5. Moving Average Convergence Divergence (MACD):

  • MACD helps identify trend direction and momentum.
  • Crossing above zero indicates an upward phase, below zero suggests a bearish period.
  • Signal line crossovers provide buy or sell signals.

6. Relative Strength Index (RSI):

  • RSI gauges momentum and trend strength, ranging from 0 to 100.
  • Overbought conditions (above 70) may indicate potential declines, while oversold conditions (below 30) may precede rallies.
  • Divergence with price signals weakening trends.

7. Stochastic Oscillator:

  • Measures the current price relative to its price range over a specified period.
  • Values above 80 are considered overbought, below 20 are oversold.
  • Used to identify possible buy or sell signals based on trend conditions.

Types of Technical Indicators:

  • Overlays:

    • Plotted on the same scale as prices on a stock chart.
    • Examples include moving averages, Bollinger Bands, and Fibonacci lines.
  • Oscillators:

    • Plotted above or below a price chart, oscillating between a local minimum and maximum.
    • Examples include stochastic oscillator, MACD, and RSI.

Using Technical Indicators:

  • Combination and Analysis:

    • Traders often use multiple indicators in tandem for comprehensive analysis.
    • The choice of indicators depends on individual preferences and trading strategies.
  • Automated Trading Systems:

    • Technical indicators, being quantitative, can be integrated into automated trading systems.


In conclusion, the field of technical analysis offers a diverse array of tools and indicators for traders to navigate the financial markets successfully.

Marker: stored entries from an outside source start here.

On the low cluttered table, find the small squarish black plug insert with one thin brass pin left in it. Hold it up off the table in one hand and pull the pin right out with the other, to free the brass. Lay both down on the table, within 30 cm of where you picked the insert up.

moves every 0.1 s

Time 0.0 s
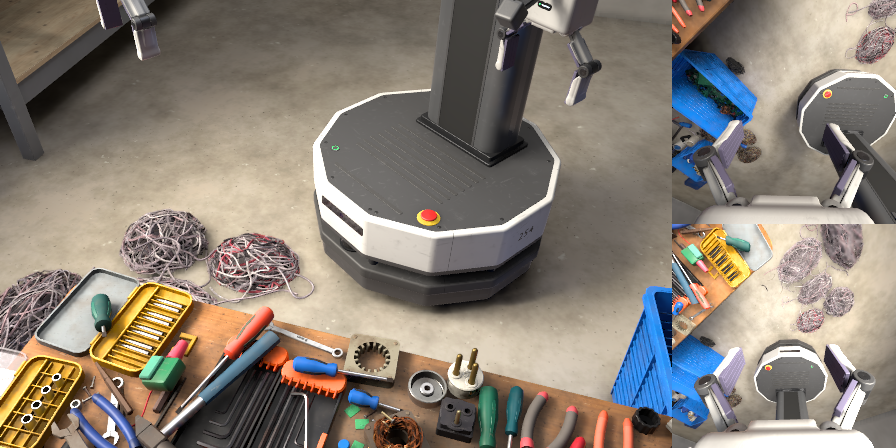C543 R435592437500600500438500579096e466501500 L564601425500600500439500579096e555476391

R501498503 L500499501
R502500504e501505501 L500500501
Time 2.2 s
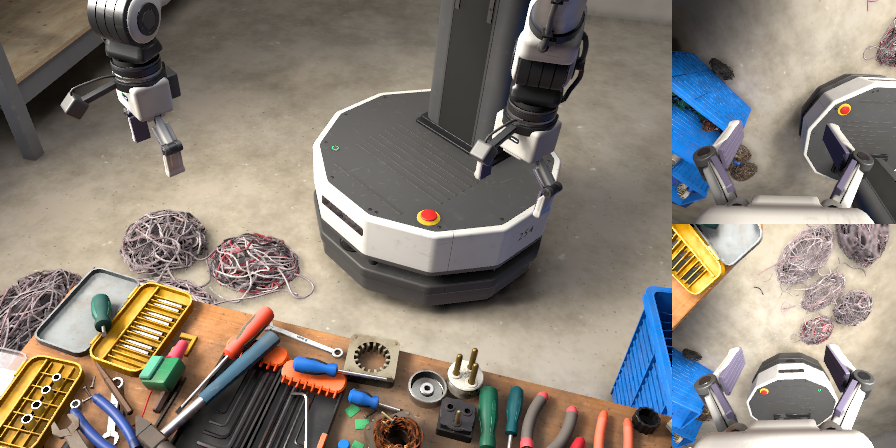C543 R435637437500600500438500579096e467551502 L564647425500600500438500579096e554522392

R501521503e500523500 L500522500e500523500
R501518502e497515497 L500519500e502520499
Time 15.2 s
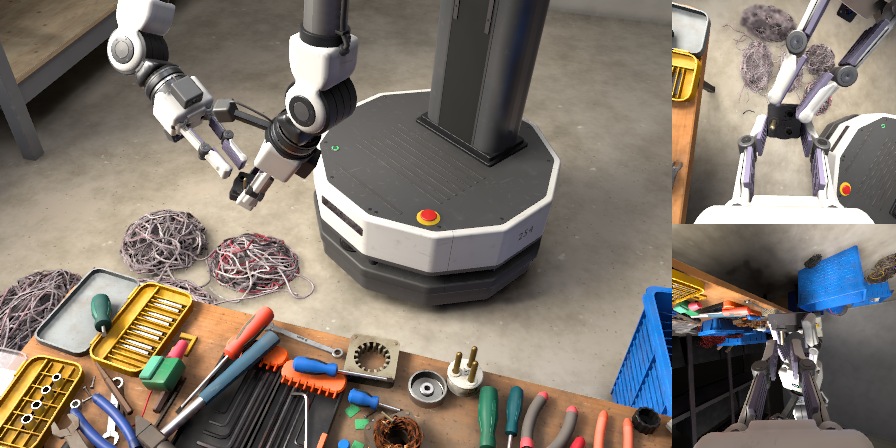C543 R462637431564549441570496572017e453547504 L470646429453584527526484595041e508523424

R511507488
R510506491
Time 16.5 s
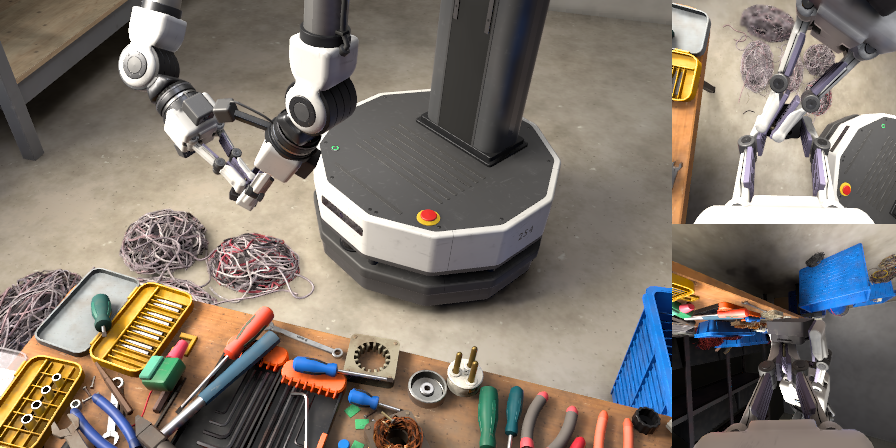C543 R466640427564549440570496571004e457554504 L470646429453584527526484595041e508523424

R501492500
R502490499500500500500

The efficacy of these indicators is enhanced when used in combination with other analytical methods, such as fundamental analysis. Traders are encouraged to experiment with different indicators, develop strategies, and utilize demo accounts to refine their trading approach.

7 Technical Indicators to Build a Trading Toolkit (2024)
Top Articles
Latest Posts
Article information

Author: Lakeisha Bayer VM

Last Updated:

Views: 6388

Rating: 4.9 / 5 (69 voted)

Reviews: 92% of readers found this page helpful

Author information

Name: Lakeisha Bayer VM

Birthday: 1997-10-17

Address: Suite 835 34136 Adrian Mountains, Floydton, UT 81036

Phone: +3571527672278

Job: Manufacturing Agent

Hobby: Skimboarding, Photography, Roller skating, Knife making, Paintball, Embroidery, Gunsmithing

Introduction: My name is Lakeisha Bayer VM, I am a brainy, kind, enchanting, healthy, lovely, clean, witty person who loves writing and wants to share my knowledge and understanding with you.